Петер Эстерхази - Harmonia cælestis
Я сожалею о том, что случилось с твоим отцом, — от таких слов сводит шею, даже если они, слова, совершенно искренни. Что на это сказать? Что все хорошо, что кончается? Что всему свой черед? Но это касается только моего отца, несгибаемого и упорного поколения рожденных в 1923-м; после удара, постигшего его в апреле, парализованный по рукам и ногам, он лежит в больнице. Он ужасно обидчив, знает все лучше всех, всеми манипулирует; на днях вдруг представил нам, так сказать, презентировал свою тайную, годами скрываемую подружку и при этом следил за нашей реакцией (реакция была идиотской); ни к кому у него нет доверия, он прячет и перепрятывает ключи, пытается перессорить нас из-за своего завещания, хотя завещать ему нечего, но мало ли что? Как же так получается? К этой роли — тирана в кресле-коляске — человек должен готовить себя годами, или все происходит в одно мгновенье? Мы бреем его, он тем временем нас поучает, поносит свое состояние и состояние мира — сохраняя при этом дистанцию и способность шутить — с чувством несколько необузданного достоинства. Бог ты мой, эта наша семейная фанаберия — до чего же противно! И каждый из его сыновей будет мучиться этой жаждой аристократизма и этим надменным упрямством. Вот дьявол!

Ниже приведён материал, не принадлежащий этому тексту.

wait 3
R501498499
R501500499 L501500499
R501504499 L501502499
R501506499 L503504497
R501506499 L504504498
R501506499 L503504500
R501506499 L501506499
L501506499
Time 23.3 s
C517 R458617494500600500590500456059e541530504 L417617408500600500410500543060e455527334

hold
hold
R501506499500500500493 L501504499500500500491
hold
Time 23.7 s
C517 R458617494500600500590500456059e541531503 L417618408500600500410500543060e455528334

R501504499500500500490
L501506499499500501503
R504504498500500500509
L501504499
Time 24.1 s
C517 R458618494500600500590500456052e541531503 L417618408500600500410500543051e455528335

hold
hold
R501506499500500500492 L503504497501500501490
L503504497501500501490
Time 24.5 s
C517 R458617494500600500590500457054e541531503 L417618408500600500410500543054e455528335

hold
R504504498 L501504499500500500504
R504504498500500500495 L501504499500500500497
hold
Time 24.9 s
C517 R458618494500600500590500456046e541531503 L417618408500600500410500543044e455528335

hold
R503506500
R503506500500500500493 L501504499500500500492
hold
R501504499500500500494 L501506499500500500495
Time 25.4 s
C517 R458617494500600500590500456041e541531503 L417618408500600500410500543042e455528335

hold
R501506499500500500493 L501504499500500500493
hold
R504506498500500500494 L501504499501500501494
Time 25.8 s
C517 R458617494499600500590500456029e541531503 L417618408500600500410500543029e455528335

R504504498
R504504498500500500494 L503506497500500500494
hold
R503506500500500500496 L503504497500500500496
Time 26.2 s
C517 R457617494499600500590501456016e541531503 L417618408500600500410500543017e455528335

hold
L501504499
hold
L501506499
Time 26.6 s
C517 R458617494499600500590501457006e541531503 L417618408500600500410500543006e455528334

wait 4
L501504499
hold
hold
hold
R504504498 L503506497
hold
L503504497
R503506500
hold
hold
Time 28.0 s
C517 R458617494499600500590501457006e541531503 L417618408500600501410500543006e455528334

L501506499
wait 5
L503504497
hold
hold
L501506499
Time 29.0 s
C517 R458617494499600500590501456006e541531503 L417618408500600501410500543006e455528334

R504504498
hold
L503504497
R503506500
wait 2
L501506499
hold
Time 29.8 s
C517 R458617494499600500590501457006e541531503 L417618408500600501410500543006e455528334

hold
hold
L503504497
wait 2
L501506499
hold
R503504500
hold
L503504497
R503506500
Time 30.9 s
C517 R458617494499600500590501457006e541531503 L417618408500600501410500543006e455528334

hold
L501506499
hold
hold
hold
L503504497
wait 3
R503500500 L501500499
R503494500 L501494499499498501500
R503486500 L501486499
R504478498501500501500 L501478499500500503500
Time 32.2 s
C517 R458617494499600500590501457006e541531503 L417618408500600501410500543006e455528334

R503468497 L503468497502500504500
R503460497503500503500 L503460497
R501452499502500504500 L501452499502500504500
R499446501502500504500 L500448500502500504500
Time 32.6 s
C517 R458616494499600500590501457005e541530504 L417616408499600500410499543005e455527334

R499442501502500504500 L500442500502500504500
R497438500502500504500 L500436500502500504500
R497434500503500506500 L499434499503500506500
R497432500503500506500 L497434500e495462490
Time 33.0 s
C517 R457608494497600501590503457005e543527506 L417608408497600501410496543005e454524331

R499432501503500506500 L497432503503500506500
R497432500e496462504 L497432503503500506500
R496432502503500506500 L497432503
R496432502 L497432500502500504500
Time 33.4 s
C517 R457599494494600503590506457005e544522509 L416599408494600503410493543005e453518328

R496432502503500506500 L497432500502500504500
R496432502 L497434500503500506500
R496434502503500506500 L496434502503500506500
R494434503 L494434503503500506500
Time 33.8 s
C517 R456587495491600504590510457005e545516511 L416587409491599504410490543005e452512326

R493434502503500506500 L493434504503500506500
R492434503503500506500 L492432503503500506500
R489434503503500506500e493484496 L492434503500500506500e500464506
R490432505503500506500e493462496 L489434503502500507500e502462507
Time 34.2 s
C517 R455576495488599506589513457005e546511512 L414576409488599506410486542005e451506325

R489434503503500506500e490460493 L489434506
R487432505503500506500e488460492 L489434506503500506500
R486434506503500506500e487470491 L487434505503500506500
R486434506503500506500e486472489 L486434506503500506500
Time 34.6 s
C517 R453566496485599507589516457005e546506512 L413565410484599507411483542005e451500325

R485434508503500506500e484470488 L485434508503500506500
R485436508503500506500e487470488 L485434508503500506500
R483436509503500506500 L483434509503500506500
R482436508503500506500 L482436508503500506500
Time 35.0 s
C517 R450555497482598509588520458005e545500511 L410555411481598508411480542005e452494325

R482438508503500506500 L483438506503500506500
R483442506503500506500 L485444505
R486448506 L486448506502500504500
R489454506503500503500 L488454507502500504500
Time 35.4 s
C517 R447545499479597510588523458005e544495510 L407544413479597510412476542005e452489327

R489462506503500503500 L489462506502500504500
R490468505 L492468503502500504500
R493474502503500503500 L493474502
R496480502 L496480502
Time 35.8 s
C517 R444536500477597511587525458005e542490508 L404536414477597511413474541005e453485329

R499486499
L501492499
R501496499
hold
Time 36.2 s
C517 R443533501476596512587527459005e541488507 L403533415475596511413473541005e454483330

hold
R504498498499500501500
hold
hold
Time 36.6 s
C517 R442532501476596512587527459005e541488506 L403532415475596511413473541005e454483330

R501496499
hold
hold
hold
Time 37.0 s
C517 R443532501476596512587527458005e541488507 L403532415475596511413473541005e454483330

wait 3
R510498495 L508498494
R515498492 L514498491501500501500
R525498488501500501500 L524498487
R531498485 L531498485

326Хотя мой отец от души смеялся над теми, кто был убежден в существовании независимой от человека реальности (объективного мира), и считал, что и сам он (лингво-социальный конструкт), и научные знания суть некая форма веры (Glaubensystem!), он все-таки страстно стремился дать миру его имена, увешать его именами, точнее сказать, что касается самого увешивания, то делал он это без особого тщания и, например, при определении плача не стремился к соблюдению тонких различий, отделяя плач от рыдания, воя, вопля, хныканья, рева, всхлипывания, голошения, скулежа, не выделял особо плач в три ручья, рев ревмя и истерические рыдания — для него существовали лишь плач и почти-плач (это когда все было готово, и навернувшиеся на глаза слезы, и соответствующее выражение горестного лица, но до «дела» так и не доходило, слезы сглатывались). На столе он держал обычный лист писчей бумаги (формат А4) и на нем вел подсчеты. Дело в том, что, проведя несколько дней в тюрьме (что там было, никто не знает), он часто плакал. И эти подсчеты, по-видимому, были чем-то вроде защиты. Возможно, я плачу от слабости, но никак не из трусости; я плачу, чтобы привести в равновесие мировую скорбь, — эти слова он написал на листе в качестве эпиграфа. Ночные плачи, которые легко было спутать с плачем во сне, он не учитывал, а в течение дня рекордом был 21 плач — 16 целых и 5 полуплачей. (Обе руки моего отца были перевязаны, поэтому черточки на бумаге рисовал его старший сын — ему, правда, впору было еще на руках сидеть (конечно, не на отцовых!), — четыре вертикальные черточки он, как положено, перечеркивал пятой. Иногда задавал вопрос: Это целый был или половина? И отец отвечал ему, половина, целый, сообразно с той ситуацией, в которой в данный момент пребывал лингво-социальный конструкт.)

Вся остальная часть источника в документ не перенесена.